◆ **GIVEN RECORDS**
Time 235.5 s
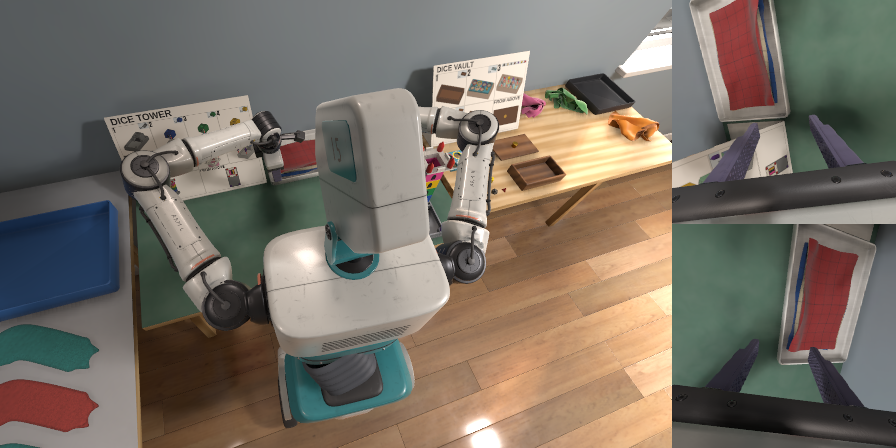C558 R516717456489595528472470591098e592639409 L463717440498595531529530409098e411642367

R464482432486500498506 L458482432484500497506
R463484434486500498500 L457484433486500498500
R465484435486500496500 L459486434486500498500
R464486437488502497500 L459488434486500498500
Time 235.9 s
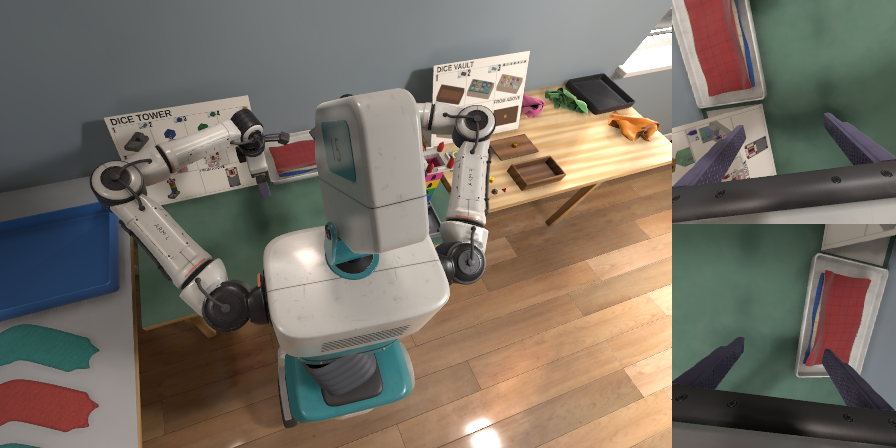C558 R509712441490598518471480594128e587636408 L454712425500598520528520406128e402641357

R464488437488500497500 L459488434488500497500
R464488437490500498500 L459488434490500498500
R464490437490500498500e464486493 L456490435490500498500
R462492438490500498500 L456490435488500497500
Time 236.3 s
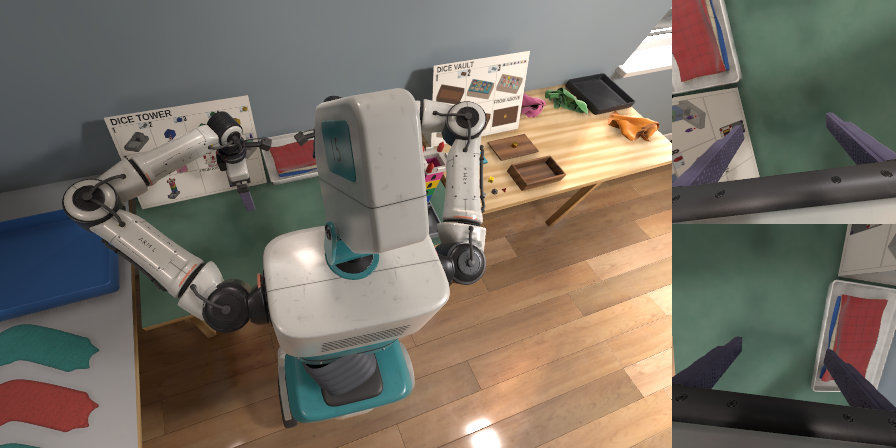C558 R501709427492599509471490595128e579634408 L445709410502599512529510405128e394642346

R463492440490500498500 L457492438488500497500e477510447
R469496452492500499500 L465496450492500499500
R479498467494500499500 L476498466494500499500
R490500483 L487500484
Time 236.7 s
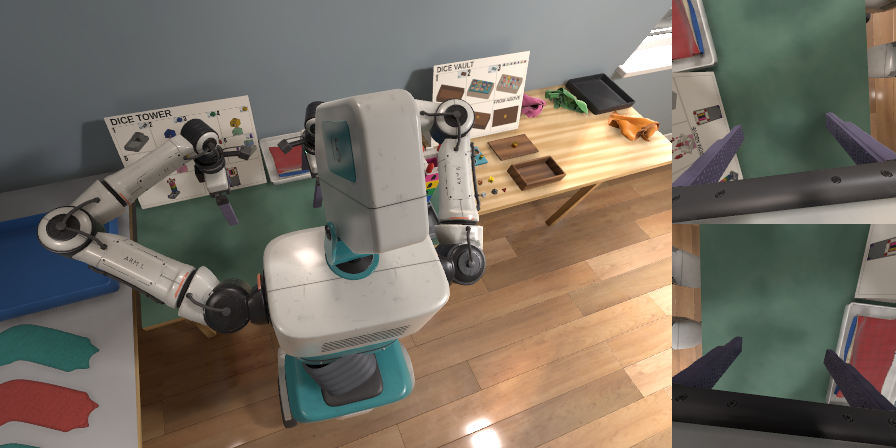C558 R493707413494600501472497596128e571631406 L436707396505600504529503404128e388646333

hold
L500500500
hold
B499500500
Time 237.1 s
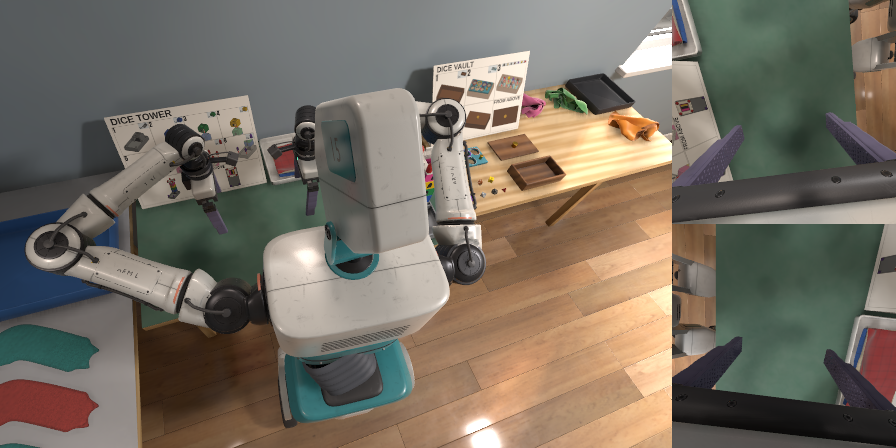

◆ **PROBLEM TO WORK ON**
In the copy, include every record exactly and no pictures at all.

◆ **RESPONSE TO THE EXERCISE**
Time 235.5 s
C558 R516717456489595528472470591098e592639409 L463717440498595531529530409098e411642367

R464482432486500498506 L458482432484500497506
R463484434486500498500 L457484433486500498500
R465484435486500496500 L459486434486500498500
R464486437488502497500 L459488434486500498500
Time 235.9 s
C558 R509712441490598518471480594128e587636408 L454712425500598520528520406128e402641357

R464488437488500497500 L459488434488500497500
R464488437490500498500 L459488434490500498500
R464490437490500498500e464486493 L456490435490500498500
R462492438490500498500 L456490435488500497500
Time 236.3 s
C558 R501709427492599509471490595128e579634408 L445709410502599512529510405128e394642346

R463492440490500498500 L457492438488500497500e477510447
R469496452492500499500 L465496450492500499500
R479498467494500499500 L476498466494500499500
R490500483 L487500484
Time 236.7 s
C558 R493707413494600501472497596128e571631406 L436707396505600504529503404128e388646333

hold
L500500500
hold
B499500500
Time 237.1 s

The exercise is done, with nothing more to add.